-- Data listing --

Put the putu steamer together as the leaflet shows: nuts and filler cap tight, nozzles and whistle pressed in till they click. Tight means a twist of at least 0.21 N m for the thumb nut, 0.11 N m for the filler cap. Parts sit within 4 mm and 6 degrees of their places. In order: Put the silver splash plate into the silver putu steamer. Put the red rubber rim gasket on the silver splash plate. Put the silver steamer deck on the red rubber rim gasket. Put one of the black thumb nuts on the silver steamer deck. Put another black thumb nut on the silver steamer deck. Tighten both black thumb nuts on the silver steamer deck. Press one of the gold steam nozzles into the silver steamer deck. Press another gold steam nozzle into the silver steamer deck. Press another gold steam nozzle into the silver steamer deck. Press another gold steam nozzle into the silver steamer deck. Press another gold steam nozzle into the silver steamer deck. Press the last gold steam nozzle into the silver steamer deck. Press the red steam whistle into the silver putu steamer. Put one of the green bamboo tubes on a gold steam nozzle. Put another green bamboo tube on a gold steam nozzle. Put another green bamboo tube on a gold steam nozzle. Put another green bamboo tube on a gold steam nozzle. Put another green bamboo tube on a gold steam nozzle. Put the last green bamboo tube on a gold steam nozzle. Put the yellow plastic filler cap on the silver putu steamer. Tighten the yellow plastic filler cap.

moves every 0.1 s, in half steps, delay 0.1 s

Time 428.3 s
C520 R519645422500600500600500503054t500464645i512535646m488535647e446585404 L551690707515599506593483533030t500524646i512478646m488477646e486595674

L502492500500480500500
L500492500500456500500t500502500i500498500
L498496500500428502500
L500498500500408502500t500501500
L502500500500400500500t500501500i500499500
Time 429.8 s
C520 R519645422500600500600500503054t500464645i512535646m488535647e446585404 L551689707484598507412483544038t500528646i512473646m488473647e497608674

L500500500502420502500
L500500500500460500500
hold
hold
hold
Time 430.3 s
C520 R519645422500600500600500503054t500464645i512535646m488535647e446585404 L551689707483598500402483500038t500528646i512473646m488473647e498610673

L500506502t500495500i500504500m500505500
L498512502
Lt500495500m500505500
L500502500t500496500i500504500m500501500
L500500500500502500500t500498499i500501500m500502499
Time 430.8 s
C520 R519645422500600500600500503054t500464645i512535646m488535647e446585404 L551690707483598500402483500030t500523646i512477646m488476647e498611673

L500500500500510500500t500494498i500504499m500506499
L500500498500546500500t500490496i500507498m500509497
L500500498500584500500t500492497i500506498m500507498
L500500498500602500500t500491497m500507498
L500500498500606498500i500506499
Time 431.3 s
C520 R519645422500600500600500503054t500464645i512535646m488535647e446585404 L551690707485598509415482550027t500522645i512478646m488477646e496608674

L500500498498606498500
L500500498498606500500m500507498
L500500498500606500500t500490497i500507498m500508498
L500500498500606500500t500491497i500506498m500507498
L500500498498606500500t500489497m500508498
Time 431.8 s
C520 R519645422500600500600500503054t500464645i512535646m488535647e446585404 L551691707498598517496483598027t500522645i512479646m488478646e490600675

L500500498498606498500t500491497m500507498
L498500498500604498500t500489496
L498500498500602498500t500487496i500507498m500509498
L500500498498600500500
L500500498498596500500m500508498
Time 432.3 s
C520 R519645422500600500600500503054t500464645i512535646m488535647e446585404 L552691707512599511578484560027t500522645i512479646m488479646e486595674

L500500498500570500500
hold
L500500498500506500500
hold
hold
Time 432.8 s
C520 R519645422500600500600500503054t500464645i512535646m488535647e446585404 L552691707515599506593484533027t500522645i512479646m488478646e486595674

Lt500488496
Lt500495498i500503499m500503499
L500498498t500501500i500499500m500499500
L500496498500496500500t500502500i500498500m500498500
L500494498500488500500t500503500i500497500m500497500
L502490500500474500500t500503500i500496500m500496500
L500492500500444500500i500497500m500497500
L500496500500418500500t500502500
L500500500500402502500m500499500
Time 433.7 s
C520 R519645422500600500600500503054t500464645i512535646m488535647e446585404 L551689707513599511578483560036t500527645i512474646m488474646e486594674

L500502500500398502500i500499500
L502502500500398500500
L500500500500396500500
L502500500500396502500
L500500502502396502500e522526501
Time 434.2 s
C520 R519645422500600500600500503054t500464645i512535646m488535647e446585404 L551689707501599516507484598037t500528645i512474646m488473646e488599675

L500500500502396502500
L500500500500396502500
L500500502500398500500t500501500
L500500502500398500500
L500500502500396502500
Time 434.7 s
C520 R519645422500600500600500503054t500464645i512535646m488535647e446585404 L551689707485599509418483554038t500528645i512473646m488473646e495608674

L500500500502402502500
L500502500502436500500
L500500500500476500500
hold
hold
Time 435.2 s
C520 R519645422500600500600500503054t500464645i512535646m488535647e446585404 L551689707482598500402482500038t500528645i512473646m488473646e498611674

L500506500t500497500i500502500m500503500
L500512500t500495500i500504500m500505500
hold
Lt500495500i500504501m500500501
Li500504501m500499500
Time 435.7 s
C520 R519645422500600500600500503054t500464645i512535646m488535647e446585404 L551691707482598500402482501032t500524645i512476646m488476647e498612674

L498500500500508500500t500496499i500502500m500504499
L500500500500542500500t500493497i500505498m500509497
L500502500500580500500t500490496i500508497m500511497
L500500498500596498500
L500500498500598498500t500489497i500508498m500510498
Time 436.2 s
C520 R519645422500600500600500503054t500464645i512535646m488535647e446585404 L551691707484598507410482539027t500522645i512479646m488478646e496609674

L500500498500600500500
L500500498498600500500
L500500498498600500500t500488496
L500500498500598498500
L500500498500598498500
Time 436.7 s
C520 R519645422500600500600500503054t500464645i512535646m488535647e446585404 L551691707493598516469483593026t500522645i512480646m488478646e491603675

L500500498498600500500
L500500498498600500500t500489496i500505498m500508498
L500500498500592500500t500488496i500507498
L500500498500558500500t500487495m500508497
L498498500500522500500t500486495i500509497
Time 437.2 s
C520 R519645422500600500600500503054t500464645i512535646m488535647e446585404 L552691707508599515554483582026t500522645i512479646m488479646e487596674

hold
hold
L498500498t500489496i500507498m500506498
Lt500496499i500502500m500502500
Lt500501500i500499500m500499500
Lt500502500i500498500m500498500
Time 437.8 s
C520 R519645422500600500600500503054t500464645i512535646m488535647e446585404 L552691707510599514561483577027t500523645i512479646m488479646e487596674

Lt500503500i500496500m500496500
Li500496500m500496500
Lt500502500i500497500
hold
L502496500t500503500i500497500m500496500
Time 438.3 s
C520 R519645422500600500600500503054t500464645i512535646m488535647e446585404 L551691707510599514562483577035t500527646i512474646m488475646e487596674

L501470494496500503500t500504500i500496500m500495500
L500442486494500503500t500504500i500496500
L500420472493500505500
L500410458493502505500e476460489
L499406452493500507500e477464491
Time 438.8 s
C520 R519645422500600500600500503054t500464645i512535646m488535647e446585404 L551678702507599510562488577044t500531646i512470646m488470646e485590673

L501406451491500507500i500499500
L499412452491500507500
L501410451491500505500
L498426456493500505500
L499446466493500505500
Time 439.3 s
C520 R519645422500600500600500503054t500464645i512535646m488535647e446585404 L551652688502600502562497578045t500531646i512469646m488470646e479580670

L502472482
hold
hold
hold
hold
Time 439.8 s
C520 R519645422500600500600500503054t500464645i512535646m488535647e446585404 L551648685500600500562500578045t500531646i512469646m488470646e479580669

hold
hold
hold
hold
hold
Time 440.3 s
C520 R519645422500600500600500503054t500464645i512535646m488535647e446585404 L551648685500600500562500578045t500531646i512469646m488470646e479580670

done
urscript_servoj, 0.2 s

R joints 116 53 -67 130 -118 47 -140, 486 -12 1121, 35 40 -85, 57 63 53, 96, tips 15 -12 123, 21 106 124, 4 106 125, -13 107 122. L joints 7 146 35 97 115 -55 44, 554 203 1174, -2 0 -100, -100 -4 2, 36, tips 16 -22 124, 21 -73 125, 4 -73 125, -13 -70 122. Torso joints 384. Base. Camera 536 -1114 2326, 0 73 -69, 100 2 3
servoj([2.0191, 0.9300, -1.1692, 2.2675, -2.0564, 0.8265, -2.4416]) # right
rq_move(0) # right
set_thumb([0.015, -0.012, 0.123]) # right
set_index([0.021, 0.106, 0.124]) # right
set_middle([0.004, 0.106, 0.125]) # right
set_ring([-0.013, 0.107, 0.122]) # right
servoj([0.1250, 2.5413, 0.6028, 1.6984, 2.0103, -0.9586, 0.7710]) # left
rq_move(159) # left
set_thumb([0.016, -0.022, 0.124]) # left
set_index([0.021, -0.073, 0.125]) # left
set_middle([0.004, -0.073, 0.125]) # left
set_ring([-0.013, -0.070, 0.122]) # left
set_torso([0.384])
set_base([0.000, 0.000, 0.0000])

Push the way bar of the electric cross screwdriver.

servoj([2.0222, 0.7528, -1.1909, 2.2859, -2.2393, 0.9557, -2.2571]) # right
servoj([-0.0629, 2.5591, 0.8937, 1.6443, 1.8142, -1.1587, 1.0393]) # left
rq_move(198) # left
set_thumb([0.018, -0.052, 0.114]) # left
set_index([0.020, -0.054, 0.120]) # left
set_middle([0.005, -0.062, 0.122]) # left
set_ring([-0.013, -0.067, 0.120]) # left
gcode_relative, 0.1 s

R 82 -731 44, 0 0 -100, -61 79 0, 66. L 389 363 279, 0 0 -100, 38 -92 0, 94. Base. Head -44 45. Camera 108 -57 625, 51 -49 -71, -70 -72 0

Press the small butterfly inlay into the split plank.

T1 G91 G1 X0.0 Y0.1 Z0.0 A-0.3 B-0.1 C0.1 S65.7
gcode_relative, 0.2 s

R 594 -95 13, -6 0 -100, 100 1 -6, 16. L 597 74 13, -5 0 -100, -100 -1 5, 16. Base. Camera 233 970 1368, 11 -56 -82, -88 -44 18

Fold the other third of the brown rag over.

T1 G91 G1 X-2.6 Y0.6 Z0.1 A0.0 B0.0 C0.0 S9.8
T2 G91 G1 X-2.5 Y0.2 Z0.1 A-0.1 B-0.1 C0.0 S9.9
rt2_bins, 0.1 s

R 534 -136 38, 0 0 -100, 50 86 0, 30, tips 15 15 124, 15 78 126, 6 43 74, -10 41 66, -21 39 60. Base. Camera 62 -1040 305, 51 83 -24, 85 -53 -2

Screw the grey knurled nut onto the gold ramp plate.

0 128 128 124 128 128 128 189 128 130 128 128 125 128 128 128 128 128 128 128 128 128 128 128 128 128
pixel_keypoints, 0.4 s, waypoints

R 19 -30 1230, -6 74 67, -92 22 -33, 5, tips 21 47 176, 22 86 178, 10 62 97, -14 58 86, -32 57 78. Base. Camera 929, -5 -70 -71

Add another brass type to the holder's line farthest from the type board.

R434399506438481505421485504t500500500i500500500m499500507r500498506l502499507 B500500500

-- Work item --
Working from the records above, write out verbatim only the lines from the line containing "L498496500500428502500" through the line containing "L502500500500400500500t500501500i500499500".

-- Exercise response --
L498496500500428502500
L500498500500408502500t500501500
L502500500500400500500t500501500i500499500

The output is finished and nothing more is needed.